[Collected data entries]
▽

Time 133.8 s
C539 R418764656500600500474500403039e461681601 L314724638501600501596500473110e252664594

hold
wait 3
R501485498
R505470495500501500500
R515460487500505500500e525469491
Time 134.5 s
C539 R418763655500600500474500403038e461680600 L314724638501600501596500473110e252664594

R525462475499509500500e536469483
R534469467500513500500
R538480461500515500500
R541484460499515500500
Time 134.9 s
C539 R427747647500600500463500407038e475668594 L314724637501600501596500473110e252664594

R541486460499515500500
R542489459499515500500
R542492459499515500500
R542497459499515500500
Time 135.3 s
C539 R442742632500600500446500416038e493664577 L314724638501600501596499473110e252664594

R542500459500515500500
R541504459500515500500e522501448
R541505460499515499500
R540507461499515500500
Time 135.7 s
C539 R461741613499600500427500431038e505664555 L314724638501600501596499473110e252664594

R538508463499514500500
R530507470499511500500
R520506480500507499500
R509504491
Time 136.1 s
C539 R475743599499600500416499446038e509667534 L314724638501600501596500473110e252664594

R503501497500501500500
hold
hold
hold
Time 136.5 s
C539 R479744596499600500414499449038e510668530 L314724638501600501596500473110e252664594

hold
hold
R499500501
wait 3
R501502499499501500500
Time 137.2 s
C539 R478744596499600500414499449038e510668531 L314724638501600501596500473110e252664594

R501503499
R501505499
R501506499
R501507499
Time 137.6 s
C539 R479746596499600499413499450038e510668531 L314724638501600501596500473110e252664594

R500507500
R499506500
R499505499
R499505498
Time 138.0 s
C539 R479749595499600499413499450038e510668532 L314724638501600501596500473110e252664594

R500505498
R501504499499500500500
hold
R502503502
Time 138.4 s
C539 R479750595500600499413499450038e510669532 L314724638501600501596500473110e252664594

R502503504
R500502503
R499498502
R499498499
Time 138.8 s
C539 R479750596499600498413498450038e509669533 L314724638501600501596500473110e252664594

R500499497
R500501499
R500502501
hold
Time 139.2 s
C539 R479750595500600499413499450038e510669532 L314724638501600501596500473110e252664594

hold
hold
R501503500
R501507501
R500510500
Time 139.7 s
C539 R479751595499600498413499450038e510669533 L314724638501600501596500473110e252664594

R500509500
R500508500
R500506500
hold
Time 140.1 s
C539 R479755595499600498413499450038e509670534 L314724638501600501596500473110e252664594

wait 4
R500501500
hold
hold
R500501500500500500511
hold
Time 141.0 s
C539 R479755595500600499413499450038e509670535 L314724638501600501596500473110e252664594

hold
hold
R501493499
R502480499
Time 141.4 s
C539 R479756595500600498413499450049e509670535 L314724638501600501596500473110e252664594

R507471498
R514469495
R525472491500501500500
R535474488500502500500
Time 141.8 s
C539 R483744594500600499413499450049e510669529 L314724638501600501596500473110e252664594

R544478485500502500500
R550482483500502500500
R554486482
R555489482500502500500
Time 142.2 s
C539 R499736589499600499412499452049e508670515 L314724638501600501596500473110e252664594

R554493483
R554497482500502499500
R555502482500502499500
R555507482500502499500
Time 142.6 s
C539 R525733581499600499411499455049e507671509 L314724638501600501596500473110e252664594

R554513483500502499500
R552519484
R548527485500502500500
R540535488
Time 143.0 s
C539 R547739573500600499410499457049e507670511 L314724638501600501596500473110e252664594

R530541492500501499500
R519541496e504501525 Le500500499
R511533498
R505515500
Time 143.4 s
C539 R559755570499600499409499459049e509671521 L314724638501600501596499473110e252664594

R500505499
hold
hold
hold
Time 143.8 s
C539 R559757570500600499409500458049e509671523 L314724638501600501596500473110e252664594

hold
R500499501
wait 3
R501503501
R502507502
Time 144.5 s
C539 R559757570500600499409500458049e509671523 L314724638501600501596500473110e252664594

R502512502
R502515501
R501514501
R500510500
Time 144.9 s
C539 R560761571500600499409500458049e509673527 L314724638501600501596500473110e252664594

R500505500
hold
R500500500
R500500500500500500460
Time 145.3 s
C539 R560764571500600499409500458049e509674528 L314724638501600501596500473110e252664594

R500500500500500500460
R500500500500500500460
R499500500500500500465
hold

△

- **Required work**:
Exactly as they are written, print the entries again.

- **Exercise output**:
Time 133.8 s
C539 R418764656500600500474500403039e461681601 L314724638501600501596500473110e252664594

hold
wait 3
R501485498
R505470495500501500500
R515460487500505500500e525469491
Time 134.5 s
C539 R418763655500600500474500403038e461680600 L314724638501600501596500473110e252664594

R525462475499509500500e536469483
R534469467500513500500
R538480461500515500500
R541484460499515500500
Time 134.9 s
C539 R427747647500600500463500407038e475668594 L314724637501600501596500473110e252664594

R541486460499515500500
R542489459499515500500
R542492459499515500500
R542497459499515500500
Time 135.3 s
C539 R442742632500600500446500416038e493664577 L314724638501600501596499473110e252664594

R542500459500515500500
R541504459500515500500e522501448
R541505460499515499500
R540507461499515500500
Time 135.7 s
C539 R461741613499600500427500431038e505664555 L314724638501600501596499473110e252664594

R538508463499514500500
R530507470499511500500
R520506480500507499500
R509504491
Time 136.1 s
C539 R475743599499600500416499446038e509667534 L314724638501600501596500473110e252664594

R503501497500501500500
hold
hold
hold
Time 136.5 s
C539 R479744596499600500414499449038e510668530 L314724638501600501596500473110e252664594

hold
hold
R499500501
wait 3
R501502499499501500500
Time 137.2 s
C539 R478744596499600500414499449038e510668531 L314724638501600501596500473110e252664594

R501503499
R501505499
R501506499
R501507499
Time 137.6 s
C539 R479746596499600499413499450038e510668531 L314724638501600501596500473110e252664594

R500507500
R499506500
R499505499
R499505498
Time 138.0 s
C539 R479749595499600499413499450038e510668532 L314724638501600501596500473110e252664594

R500505498
R501504499499500500500
hold
R502503502
Time 138.4 s
C539 R479750595500600499413499450038e510669532 L314724638501600501596500473110e252664594

R502503504
R500502503
R499498502
R499498499
Time 138.8 s
C539 R479750596499600498413498450038e509669533 L314724638501600501596500473110e252664594

R500499497
R500501499
R500502501
hold
Time 139.2 s
C539 R479750595500600499413499450038e510669532 L314724638501600501596500473110e252664594

hold
hold
R501503500
R501507501
R500510500
Time 139.7 s
C539 R479751595499600498413499450038e510669533 L314724638501600501596500473110e252664594

R500509500
R500508500
R500506500
hold
Time 140.1 s
C539 R479755595499600498413499450038e509670534 L314724638501600501596500473110e252664594

wait 4
R500501500
hold
hold
R500501500500500500511
hold
Time 141.0 s
C539 R479755595500600499413499450038e509670535 L314724638501600501596500473110e252664594

hold
hold
R501493499
R502480499
Time 141.4 s
C539 R479756595500600498413499450049e509670535 L314724638501600501596500473110e252664594

R507471498
R514469495
R525472491500501500500
R535474488500502500500
Time 141.8 s
C539 R483744594500600499413499450049e510669529 L314724638501600501596500473110e252664594

R544478485500502500500
R550482483500502500500
R554486482
R555489482500502500500
Time 142.2 s
C539 R499736589499600499412499452049e508670515 L314724638501600501596500473110e252664594

R554493483
R554497482500502499500
R555502482500502499500
R555507482500502499500
Time 142.6 s
C539 R525733581499600499411499455049e507671509 L314724638501600501596500473110e252664594

R554513483500502499500
R552519484
R548527485500502500500
R540535488
Time 143.0 s
C539 R547739573500600499410499457049e507670511 L314724638501600501596500473110e252664594

R530541492500501499500
R519541496e504501525 Le500500499
R511533498
R505515500
Time 143.4 s
C539 R559755570499600499409499459049e509671521 L314724638501600501596499473110e252664594

R500505499
hold
hold
hold
Time 143.8 s
C539 R559757570500600499409500458049e509671523 L314724638501600501596500473110e252664594

hold
R500499501
wait 3
R501503501
R502507502
Time 144.5 s
C539 R559757570500600499409500458049e509671523 L314724638501600501596500473110e252664594

R502512502
R502515501
R501514501
R500510500
Time 144.9 s
C539 R560761571500600499409500458049e509673527 L314724638501600501596500473110e252664594

R500505500
hold
R500500500
R500500500500500500460
Time 145.3 s
C539 R560764571500600499409500458049e509674528 L314724638501600501596500473110e252664594

R500500500500500500460
R500500500500500500460
R499500500500500500465
hold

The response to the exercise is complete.